Martin and Mark sat looking at the people as they passed, debating, every now and then, what their first step should be.

“We want to see Miss Mary, of course," said Mark.

“Of course," said Martin.. "But I don't know where she is. Not having had the heart to write in our distress—you yourself thought silence most advisable-and consequently never having heard from her since we left New York the first time, I don't know where she is, my good fellow."

"My opinion is, sir," returned Mark, “that what we've got to do, is to travel straight to the Dragon. There's no need for you to go there, where you're known, unless you like.

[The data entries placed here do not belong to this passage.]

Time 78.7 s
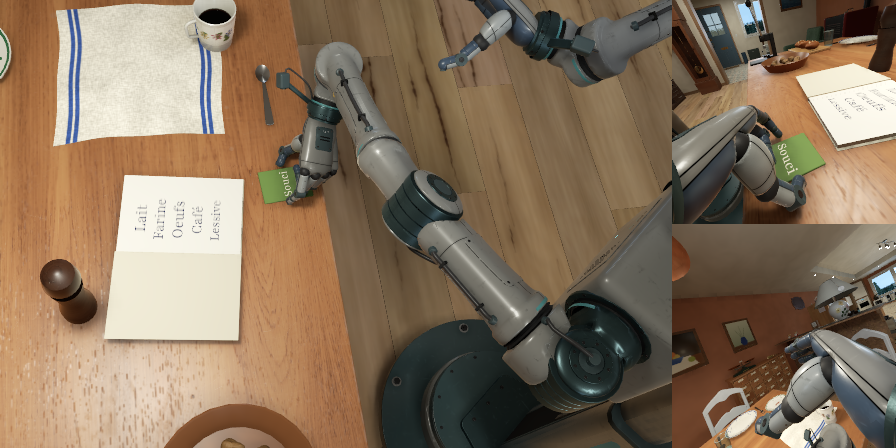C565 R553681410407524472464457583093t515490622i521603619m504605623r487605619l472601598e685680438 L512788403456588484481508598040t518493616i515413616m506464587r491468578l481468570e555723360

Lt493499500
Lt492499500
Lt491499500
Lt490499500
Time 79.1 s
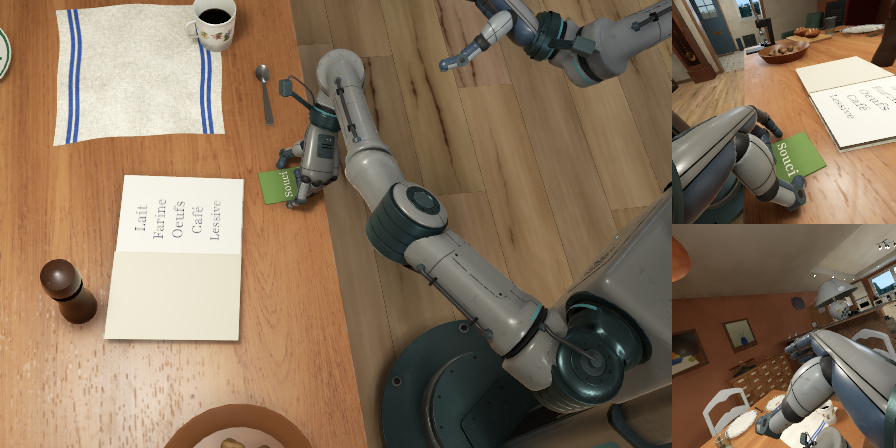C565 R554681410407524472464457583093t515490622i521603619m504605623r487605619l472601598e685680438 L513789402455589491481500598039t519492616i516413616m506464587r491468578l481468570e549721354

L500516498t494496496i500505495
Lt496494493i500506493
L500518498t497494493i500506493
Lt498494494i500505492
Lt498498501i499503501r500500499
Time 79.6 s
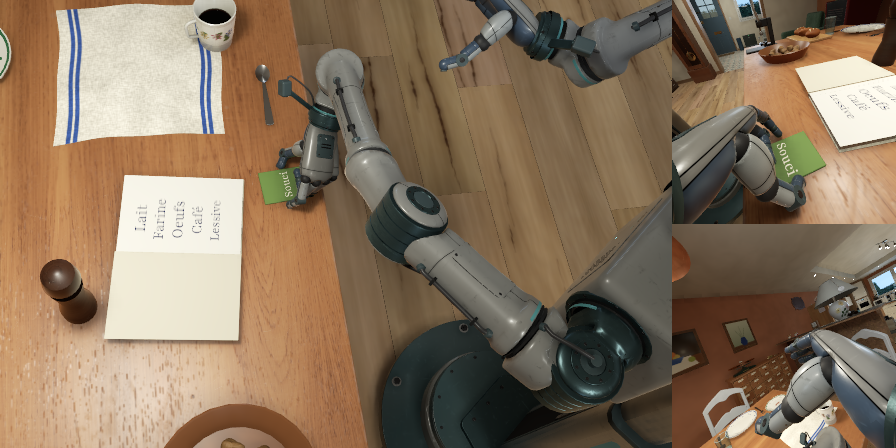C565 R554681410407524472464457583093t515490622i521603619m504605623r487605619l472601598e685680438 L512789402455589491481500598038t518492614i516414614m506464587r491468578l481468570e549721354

You may stop ten mile short of it. I'll go on ; Mrs. Lupin will tell me all the news.

Mr. Pinch will give me every information that we want; and right glad Mr. Pinch will be to do it. My proposal is : To set off walking this afternoon. To stop when we are tired. To get a lift when we can. To walk when we can't. To do it at once, and do it cheap.”

“ Unless we do it cheap, we shall have some difficulty in doing it at all,” said Martin, pulling out the bank, and telling it over in his hand.

“The greater reason for losing no time, sir," replied Mark. “Whereas, when you've seen the young lady, and know what state of mind the old gentleman's in, and all about it; then you'll know what to do next."

“No doubt," said Martin. “You are quite right."

They were raising their glasses to their lips, when their hands stopped midway, and their gaze was arrested by a figure, which slowly, very slowly, and reflectively, passed the window at that moment.

Mr. Pecksniff. Placid, calm, but proud. Honestly proud. Dressed with peculiar care, smiling with even more than usual blandness, pondering on the beauties of his art with a mild abstraction from all sordid thoughts, and gently travelling across the disc, as if he were a figure in a magic lantern.

As Mr. Pecksniff passed, a person coming in the opposite direction stopped to look after him with great interest and respect: almost with veneration : and the landlord bouncing out of the house, as if he had seen him too, joined this person, and spoke to him, and shook his head gravely, and looked after Mr. Pecksniff likewise.

Martin and Mark sat staring at each other, as if they could not believe it; but there stood the landlord, and the other man still. In spite of the indignation with which this glimpse of Mr. Pecksniff had inspired him, Martin could not help laughing heartily. Neither could Mark,

“We must inquire into this !" said Martin. Ask the landlord in, Mark.”

Mr. Tapley retired for that purpose, and immediately returned with their large-headed host in safe convoy.

“Pray, landlord !” said Martin, “who is that gentleman who passed just now, and whom you were looking after ?”

The landlord poked the fire as if, in his desire to make the most of his answer, he had become indifferent even to the price of coals; and putting his hands in his pockets, said, after inflating himself to give still further effect to his reply:

“That, gentlemen, is the great Mr. Pecksniff! The celebrated architect, gentlemen !"

He looked from one to the other while he said it, as if he were ready to assist the first man might be overcome by the intelligence.